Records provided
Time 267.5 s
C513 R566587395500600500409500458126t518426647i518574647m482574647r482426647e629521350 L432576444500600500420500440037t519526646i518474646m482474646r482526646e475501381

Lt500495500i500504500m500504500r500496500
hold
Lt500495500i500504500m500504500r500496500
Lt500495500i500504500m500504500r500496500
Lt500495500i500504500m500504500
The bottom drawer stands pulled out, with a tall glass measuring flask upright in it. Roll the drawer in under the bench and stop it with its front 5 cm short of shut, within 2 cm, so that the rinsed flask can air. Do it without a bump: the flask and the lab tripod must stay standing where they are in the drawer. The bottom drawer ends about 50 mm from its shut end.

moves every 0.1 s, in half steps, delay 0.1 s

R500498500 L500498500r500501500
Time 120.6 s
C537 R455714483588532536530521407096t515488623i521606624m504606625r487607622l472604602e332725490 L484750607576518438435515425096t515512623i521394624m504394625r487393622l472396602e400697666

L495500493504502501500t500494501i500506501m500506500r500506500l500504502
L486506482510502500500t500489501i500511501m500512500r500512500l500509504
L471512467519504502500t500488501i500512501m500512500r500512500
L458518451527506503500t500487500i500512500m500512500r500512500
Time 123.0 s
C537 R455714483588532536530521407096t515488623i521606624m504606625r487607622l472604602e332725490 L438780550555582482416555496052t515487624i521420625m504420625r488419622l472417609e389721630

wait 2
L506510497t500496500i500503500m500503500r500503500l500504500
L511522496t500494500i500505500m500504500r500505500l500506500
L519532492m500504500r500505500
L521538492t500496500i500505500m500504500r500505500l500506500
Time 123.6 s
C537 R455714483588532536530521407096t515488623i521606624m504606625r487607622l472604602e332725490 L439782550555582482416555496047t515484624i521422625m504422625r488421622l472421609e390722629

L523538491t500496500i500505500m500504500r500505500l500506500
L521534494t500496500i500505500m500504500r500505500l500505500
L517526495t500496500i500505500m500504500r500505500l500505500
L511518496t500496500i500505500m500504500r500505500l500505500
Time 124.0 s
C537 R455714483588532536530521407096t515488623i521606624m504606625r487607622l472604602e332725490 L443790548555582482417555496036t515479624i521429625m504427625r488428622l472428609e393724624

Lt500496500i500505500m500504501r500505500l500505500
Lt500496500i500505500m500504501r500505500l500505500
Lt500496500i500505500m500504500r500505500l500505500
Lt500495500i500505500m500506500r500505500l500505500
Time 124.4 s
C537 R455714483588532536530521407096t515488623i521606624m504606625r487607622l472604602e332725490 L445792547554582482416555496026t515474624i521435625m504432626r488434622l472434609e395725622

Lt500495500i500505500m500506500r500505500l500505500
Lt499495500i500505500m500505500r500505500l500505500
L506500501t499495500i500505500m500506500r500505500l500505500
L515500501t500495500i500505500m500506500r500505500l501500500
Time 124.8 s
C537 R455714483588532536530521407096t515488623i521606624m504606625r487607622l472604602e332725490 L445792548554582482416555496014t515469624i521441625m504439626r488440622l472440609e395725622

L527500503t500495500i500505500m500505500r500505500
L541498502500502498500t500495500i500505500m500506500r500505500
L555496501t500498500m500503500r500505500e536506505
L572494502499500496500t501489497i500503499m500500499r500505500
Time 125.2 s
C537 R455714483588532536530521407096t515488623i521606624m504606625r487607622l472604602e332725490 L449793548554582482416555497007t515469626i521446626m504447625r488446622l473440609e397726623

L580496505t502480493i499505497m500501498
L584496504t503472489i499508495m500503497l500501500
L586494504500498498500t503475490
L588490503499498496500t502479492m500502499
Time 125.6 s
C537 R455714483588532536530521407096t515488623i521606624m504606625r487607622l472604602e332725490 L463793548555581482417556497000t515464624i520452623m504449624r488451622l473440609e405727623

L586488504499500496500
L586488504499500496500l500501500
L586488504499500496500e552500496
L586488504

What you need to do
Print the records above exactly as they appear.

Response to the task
Time 267.5 s
C513 R566587395500600500409500458126t518426647i518574647m482574647r482426647e629521350 L432576444500600500420500440037t519526646i518474646m482474646r482526646e475501381

Lt500495500i500504500m500504500r500496500
hold
Lt500495500i500504500m500504500r500496500
Lt500495500i500504500m500504500r500496500
Lt500495500i500504500m500504500
The bottom drawer stands pulled out, with a tall glass measuring flask upright in it. Roll the drawer in under the bench and stop it with its front 5 cm short of shut, within 2 cm, so that the rinsed flask can air. Do it without a bump: the flask and the lab tripod must stay standing where they are in the drawer. The bottom drawer ends about 50 mm from its shut end.

moves every 0.1 s, in half steps, delay 0.1 s

R500498500 L500498500r500501500
Time 120.6 s
C537 R455714483588532536530521407096t515488623i521606624m504606625r487607622l472604602e332725490 L484750607576518438435515425096t515512623i521394624m504394625r487393622l472396602e400697666

L495500493504502501500t500494501i500506501m500506500r500506500l500504502
L486506482510502500500t500489501i500511501m500512500r500512500l500509504
L471512467519504502500t500488501i500512501m500512500r500512500
L458518451527506503500t500487500i500512500m500512500r500512500
Time 123.0 s
C537 R455714483588532536530521407096t515488623i521606624m504606625r487607622l472604602e332725490 L438780550555582482416555496052t515487624i521420625m504420625r488419622l472417609e389721630

wait 2
L506510497t500496500i500503500m500503500r500503500l500504500
L511522496t500494500i500505500m500504500r500505500l500506500
L519532492m500504500r500505500
L521538492t500496500i500505500m500504500r500505500l500506500
Time 123.6 s
C537 R455714483588532536530521407096t515488623i521606624m504606625r487607622l472604602e332725490 L439782550555582482416555496047t515484624i521422625m504422625r488421622l472421609e390722629

L523538491t500496500i500505500m500504500r500505500l500506500
L521534494t500496500i500505500m500504500r500505500l500505500
L517526495t500496500i500505500m500504500r500505500l500505500
L511518496t500496500i500505500m500504500r500505500l500505500
Time 124.0 s
C537 R455714483588532536530521407096t515488623i521606624m504606625r487607622l472604602e332725490 L443790548555582482417555496036t515479624i521429625m504427625r488428622l472428609e393724624

Lt500496500i500505500m500504501r500505500l500505500
Lt500496500i500505500m500504501r500505500l500505500
Lt500496500i500505500m500504500r500505500l500505500
Lt500495500i500505500m500506500r500505500l500505500
Time 124.4 s
C537 R455714483588532536530521407096t515488623i521606624m504606625r487607622l472604602e332725490 L445792547554582482416555496026t515474624i521435625m504432626r488434622l472434609e395725622

Lt500495500i500505500m500506500r500505500l500505500
Lt499495500i500505500m500505500r500505500l500505500
L506500501t499495500i500505500m500506500r500505500l500505500
L515500501t500495500i500505500m500506500r500505500l501500500
Time 124.8 s
C537 R455714483588532536530521407096t515488623i521606624m504606625r487607622l472604602e332725490 L445792548554582482416555496014t515469624i521441625m504439626r488440622l472440609e395725622

L527500503t500495500i500505500m500505500r500505500
L541498502500502498500t500495500i500505500m500506500r500505500
L555496501t500498500m500503500r500505500e536506505
L572494502499500496500t501489497i500503499m500500499r500505500
Time 125.2 s
C537 R455714483588532536530521407096t515488623i521606624m504606625r487607622l472604602e332725490 L449793548554582482416555497007t515469626i521446626m504447625r488446622l473440609e397726623

L580496505t502480493i499505497m500501498
L584496504t503472489i499508495m500503497l500501500
L586494504500498498500t503475490
L588490503499498496500t502479492m500502499
Time 125.6 s
C537 R455714483588532536530521407096t515488623i521606624m504606625r487607622l472604602e332725490 L463793548555581482417556497000t515464624i520452623m504449624r488451622l473440609e405727623

L586488504499500496500
L586488504499500496500l500501500
L586488504499500496500e552500496
L586488504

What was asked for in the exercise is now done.